Jumat, 11 September 2020

Bab.V. hal.2. Memory cinta lama,

2. Memory cinta lama,



Hari ini seharian aku sibuk mencari jalan usaha. Sisa sedikit modal kemaren sudah kugunakan untuk tambahan menutupi pembelian rumah buat ibuku. Alhamdulillah, aku berhasil memindahkan keluarga besar ku. Setelah sekian lama mereka menolak nya. 

Lingkungan asal tempat dimana aku lahir dan di besarkan, saat ini, menurut ku, sudah kurang kondusif untuk ditinggali. Kurang bagus untuk pertumbuhan dua keponakan ku  yang masih berumur  sekitar lima tahun itu.  

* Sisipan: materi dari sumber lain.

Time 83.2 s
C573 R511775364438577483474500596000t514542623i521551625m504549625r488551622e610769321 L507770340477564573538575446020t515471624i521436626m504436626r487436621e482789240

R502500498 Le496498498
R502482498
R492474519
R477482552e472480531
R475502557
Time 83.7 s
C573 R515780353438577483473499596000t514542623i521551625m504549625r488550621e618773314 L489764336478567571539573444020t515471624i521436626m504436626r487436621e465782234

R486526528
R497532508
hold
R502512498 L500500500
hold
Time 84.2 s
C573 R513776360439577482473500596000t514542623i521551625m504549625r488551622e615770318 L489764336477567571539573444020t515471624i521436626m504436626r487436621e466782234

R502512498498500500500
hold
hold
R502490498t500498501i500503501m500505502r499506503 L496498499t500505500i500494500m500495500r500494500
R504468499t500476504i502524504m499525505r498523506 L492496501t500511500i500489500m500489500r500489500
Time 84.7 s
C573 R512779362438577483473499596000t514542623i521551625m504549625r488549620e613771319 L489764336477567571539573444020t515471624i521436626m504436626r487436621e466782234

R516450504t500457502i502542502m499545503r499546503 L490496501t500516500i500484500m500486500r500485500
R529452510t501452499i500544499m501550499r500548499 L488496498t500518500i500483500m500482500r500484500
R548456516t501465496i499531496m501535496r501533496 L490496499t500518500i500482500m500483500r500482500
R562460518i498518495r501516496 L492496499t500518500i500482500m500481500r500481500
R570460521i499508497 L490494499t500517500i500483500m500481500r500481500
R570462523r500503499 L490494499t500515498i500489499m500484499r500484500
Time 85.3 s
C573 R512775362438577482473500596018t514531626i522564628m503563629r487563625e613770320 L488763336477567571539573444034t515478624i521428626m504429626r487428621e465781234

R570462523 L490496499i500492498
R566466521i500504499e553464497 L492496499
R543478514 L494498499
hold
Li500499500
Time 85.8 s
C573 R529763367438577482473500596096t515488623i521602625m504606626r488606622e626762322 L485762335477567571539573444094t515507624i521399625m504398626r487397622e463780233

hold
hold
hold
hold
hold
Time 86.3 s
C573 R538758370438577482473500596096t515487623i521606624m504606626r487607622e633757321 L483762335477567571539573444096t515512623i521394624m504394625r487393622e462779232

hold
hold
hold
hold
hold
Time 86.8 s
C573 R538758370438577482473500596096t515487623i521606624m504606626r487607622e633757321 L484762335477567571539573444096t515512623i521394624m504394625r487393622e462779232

Syukurlah ibu ku setuju, dan sekarang mereka menempati rumah dan lingkungan yang baru. 

Ketika tiba di tempat aku  bertahan rumah sepupu ku malam itu, setelah membuka kan pintu, Dia terlihat sumringah. 
"Ada apa," tanyaku
" Ana balas BBM , " jawab nya. 
" Terus,?" tanya ku lagi.
" Saya bilang, itu dari sepupu saya yang datang dari Surabaya, Dia kepingin tau, kabar  dan berita Ana," jawab nya  

Cepat kuambil BBM nya dan mencoba kontak dengan Ana. 
Dia membalas dan bertanya, :
" Ini siapa?'"  tanya Ana.
" Ini saya, yang pernah merasakan sakit nya tuh disini," kata ku pula. Mengingatkan nya pada lagu populer yang dinyayikan Cita Citata.
"  Ada nomor WA? , nanti kita chat by WA aja," lanjutku lagi.

 Dia mengirimkan nomor nya, dan aku menyimpan nya di HP ku. 



Gambar Ilustrasi

Setelah makan malam, mandi dan sholat isya, aku iseng coba mengontak nya via chat WA malam itu. Kami mengobrol banyak hal, bahwa sekarang ia sudah punya anak lima, Sudah punya menantu, dan cucu enam. 

Suaminya meninggal setelah sakit berkepanjangan sekitar dua tahun. Mereka sudah mengupayakan untuk berobat kemana - mana, sampai Singapore dan Malaysia, tapi Tuhan telah memanggilnya.    

Tapi itu sudah berlalu sekitar setahun yang lalu. Dia berupaya membangun kembali hidup nya, itulah mengapa dalam waktu  dekat ini, Dia kan kembali menikah.  Calon nya sedang mengurus surat-menyurat untuk keperluan itu.

"Baguslah,!" timpal ku datar.  "Apakah kita boleh berjumpa?" tanya ku pada nya. Kalau tidak mengganggu keluarga nya, kata ku pula. 

 " Nanti  Ana kasi kabar, kapan bisa nya, dan dimana!" jawab nya. 

"Okelah, " kata ku pula, sebelum menutup telpon. 



Suara nya mengingatkan ku pada Ana yang dulu. Manja mendesah dan melankolis. Menurutku, keinginan nya menikah lagi adalah hal yang baik untuk kehidupan berikutnya. Baguslah Dia segera bisa move On dari kehilangan suami nya. 

 Tapi  aku tak tau, apakah langkah ini di dukung anak - anak nya? Biasa nya, anak - anak akan menganggap langkah menikah lagi, merupakan pengkhianatan terhadap ayah mereka. Dan tidak banyak anak - anak siap menerima kenyataan seperti itu? 

Sering terjadi, anak - anak akan memusuhi ibu nya, dan suami ibu nya, yang dimata mereka, telah mengambil tempat ayah mereka sebelum nya.  

Jangankan menerima suami baru ibu nya, yang terjadi malah, tidak jarang mereka mengusir ibu kandung nya, agar keluar dari rumah, yang menurut mereka sekarang menjadi hak mereka, sebagai pewaris harta benda ayah mereka. 

Tapi itu hanya kejadian tertentu, mudah - mudahan tidak terjadi pada keluarga Ana, begitu fikir ku. Semoga Ana dapat kembali menemukan kebahagian dalam hidup nya, dan menemukan suami pengganti secepatnya. Doaku sebelum memejamkan mata malam itu.